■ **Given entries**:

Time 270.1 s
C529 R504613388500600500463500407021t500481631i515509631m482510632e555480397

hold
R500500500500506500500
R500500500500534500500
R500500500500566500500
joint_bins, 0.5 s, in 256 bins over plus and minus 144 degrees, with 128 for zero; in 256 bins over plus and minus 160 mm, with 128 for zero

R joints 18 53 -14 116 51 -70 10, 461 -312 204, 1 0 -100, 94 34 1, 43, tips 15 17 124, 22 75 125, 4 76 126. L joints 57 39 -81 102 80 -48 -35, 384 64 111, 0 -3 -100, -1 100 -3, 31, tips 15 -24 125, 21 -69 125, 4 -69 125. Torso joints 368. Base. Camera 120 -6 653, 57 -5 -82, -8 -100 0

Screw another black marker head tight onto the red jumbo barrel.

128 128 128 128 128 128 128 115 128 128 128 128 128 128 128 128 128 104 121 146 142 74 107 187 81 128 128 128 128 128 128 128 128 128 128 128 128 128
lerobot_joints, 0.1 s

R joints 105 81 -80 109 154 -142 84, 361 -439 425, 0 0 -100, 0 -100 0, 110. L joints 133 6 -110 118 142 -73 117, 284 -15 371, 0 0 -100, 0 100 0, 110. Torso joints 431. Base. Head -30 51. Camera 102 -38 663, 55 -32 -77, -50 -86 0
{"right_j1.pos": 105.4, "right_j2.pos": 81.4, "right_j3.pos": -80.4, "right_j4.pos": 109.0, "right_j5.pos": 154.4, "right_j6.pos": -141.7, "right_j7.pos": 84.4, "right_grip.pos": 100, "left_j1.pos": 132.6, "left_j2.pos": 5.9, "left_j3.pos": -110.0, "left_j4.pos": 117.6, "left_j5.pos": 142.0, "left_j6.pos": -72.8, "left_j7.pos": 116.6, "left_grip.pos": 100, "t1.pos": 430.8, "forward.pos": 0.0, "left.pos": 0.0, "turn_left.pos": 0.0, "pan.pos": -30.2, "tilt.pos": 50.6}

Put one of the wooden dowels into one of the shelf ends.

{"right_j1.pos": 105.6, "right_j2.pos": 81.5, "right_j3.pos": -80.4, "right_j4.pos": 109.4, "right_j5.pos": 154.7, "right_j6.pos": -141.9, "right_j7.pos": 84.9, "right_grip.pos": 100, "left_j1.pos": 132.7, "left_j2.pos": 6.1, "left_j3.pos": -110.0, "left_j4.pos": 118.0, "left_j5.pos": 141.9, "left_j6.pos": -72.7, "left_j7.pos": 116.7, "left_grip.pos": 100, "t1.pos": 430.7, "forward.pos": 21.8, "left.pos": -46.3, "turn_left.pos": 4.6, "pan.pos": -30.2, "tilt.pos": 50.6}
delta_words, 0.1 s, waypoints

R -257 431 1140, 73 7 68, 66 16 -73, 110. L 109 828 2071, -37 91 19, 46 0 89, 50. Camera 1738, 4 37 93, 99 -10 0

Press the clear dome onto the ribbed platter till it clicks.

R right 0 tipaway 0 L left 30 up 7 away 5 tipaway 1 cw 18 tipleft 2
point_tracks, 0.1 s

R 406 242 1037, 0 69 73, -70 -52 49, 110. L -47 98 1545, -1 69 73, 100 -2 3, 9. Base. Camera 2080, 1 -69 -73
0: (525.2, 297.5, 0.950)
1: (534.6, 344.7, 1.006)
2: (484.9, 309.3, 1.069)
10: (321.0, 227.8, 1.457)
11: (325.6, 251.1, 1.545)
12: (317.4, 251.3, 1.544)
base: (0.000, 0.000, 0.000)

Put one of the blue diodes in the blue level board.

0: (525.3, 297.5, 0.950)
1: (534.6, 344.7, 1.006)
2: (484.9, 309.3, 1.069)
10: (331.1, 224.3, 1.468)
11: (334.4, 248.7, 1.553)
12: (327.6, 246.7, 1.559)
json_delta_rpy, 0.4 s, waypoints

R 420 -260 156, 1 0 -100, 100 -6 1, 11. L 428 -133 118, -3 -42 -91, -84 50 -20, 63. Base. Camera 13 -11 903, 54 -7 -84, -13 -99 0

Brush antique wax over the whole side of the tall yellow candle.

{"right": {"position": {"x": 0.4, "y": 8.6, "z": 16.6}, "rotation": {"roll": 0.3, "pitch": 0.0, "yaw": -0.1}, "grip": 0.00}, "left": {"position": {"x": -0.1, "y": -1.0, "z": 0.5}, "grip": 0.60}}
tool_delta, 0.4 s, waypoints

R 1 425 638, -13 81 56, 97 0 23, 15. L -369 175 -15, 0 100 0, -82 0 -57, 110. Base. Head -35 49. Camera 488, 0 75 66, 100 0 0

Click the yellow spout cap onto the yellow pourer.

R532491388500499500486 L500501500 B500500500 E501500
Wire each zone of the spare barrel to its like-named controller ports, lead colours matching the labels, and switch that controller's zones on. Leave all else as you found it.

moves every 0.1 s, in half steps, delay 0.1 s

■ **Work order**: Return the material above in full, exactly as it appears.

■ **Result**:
Time 270.1 s
C529 R504613388500600500463500407021t500481631i515509631m482510632e555480397

hold
R500500500500506500500
R500500500500534500500
R500500500500566500500
joint_bins, 0.5 s, in 256 bins over plus and minus 144 degrees, with 128 for zero; in 256 bins over plus and minus 160 mm, with 128 for zero

R joints 18 53 -14 116 51 -70 10, 461 -312 204, 1 0 -100, 94 34 1, 43, tips 15 17 124, 22 75 125, 4 76 126. L joints 57 39 -81 102 80 -48 -35, 384 64 111, 0 -3 -100, -1 100 -3, 31, tips 15 -24 125, 21 -69 125, 4 -69 125. Torso joints 368. Base. Camera 120 -6 653, 57 -5 -82, -8 -100 0

Screw another black marker head tight onto the red jumbo barrel.

128 128 128 128 128 128 128 115 128 128 128 128 128 128 128 128 128 104 121 146 142 74 107 187 81 128 128 128 128 128 128 128 128 128 128 128 128 128
lerobot_joints, 0.1 s

R joints 105 81 -80 109 154 -142 84, 361 -439 425, 0 0 -100, 0 -100 0, 110. L joints 133 6 -110 118 142 -73 117, 284 -15 371, 0 0 -100, 0 100 0, 110. Torso joints 431. Base. Head -30 51. Camera 102 -38 663, 55 -32 -77, -50 -86 0
{"right_j1.pos": 105.4, "right_j2.pos": 81.4, "right_j3.pos": -80.4, "right_j4.pos": 109.0, "right_j5.pos": 154.4, "right_j6.pos": -141.7, "right_j7.pos": 84.4, "right_grip.pos": 100, "left_j1.pos": 132.6, "left_j2.pos": 5.9, "left_j3.pos": -110.0, "left_j4.pos": 117.6, "left_j5.pos": 142.0, "left_j6.pos": -72.8, "left_j7.pos": 116.6, "left_grip.pos": 100, "t1.pos": 430.8, "forward.pos": 0.0, "left.pos": 0.0, "turn_left.pos": 0.0, "pan.pos": -30.2, "tilt.pos": 50.6}

Put one of the wooden dowels into one of the shelf ends.

{"right_j1.pos": 105.6, "right_j2.pos": 81.5, "right_j3.pos": -80.4, "right_j4.pos": 109.4, "right_j5.pos": 154.7, "right_j6.pos": -141.9, "right_j7.pos": 84.9, "right_grip.pos": 100, "left_j1.pos": 132.7, "left_j2.pos": 6.1, "left_j3.pos": -110.0, "left_j4.pos": 118.0, "left_j5.pos": 141.9, "left_j6.pos": -72.7, "left_j7.pos": 116.7, "left_grip.pos": 100, "t1.pos": 430.7, "forward.pos": 21.8, "left.pos": -46.3, "turn_left.pos": 4.6, "pan.pos": -30.2, "tilt.pos": 50.6}
delta_words, 0.1 s, waypoints

R -257 431 1140, 73 7 68, 66 16 -73, 110. L 109 828 2071, -37 91 19, 46 0 89, 50. Camera 1738, 4 37 93, 99 -10 0

Press the clear dome onto the ribbed platter till it clicks.

R right 0 tipaway 0 L left 30 up 7 away 5 tipaway 1 cw 18 tipleft 2
point_tracks, 0.1 s

R 406 242 1037, 0 69 73, -70 -52 49, 110. L -47 98 1545, -1 69 73, 100 -2 3, 9. Base. Camera 2080, 1 -69 -73
0: (525.2, 297.5, 0.950)
1: (534.6, 344.7, 1.006)
2: (484.9, 309.3, 1.069)
10: (321.0, 227.8, 1.457)
11: (325.6, 251.1, 1.545)
12: (317.4, 251.3, 1.544)
base: (0.000, 0.000, 0.000)

Put one of the blue diodes in the blue level board.

0: (525.3, 297.5, 0.950)
1: (534.6, 344.7, 1.006)
2: (484.9, 309.3, 1.069)
10: (331.1, 224.3, 1.468)
11: (334.4, 248.7, 1.553)
12: (327.6, 246.7, 1.559)
json_delta_rpy, 0.4 s, waypoints

R 420 -260 156, 1 0 -100, 100 -6 1, 11. L 428 -133 118, -3 -42 -91, -84 50 -20, 63. Base. Camera 13 -11 903, 54 -7 -84, -13 -99 0

Brush antique wax over the whole side of the tall yellow candle.

{"right": {"position": {"x": 0.4, "y": 8.6, "z": 16.6}, "rotation": {"roll": 0.3, "pitch": 0.0, "yaw": -0.1}, "grip": 0.00}, "left": {"position": {"x": -0.1, "y": -1.0, "z": 0.5}, "grip": 0.60}}
tool_delta, 0.4 s, waypoints

R 1 425 638, -13 81 56, 97 0 23, 15. L -369 175 -15, 0 100 0, -82 0 -57, 110. Base. Head -35 49. Camera 488, 0 75 66, 100 0 0

Click the yellow spout cap onto the yellow pourer.

R532491388500499500486 L500501500 B500500500 E501500
Wire each zone of the spare barrel to its like-named controller ports, lead colours matching the labels, and switch that controller's zones on. Leave all else as you found it.

moves every 0.1 s, in half steps, delay 0.1 s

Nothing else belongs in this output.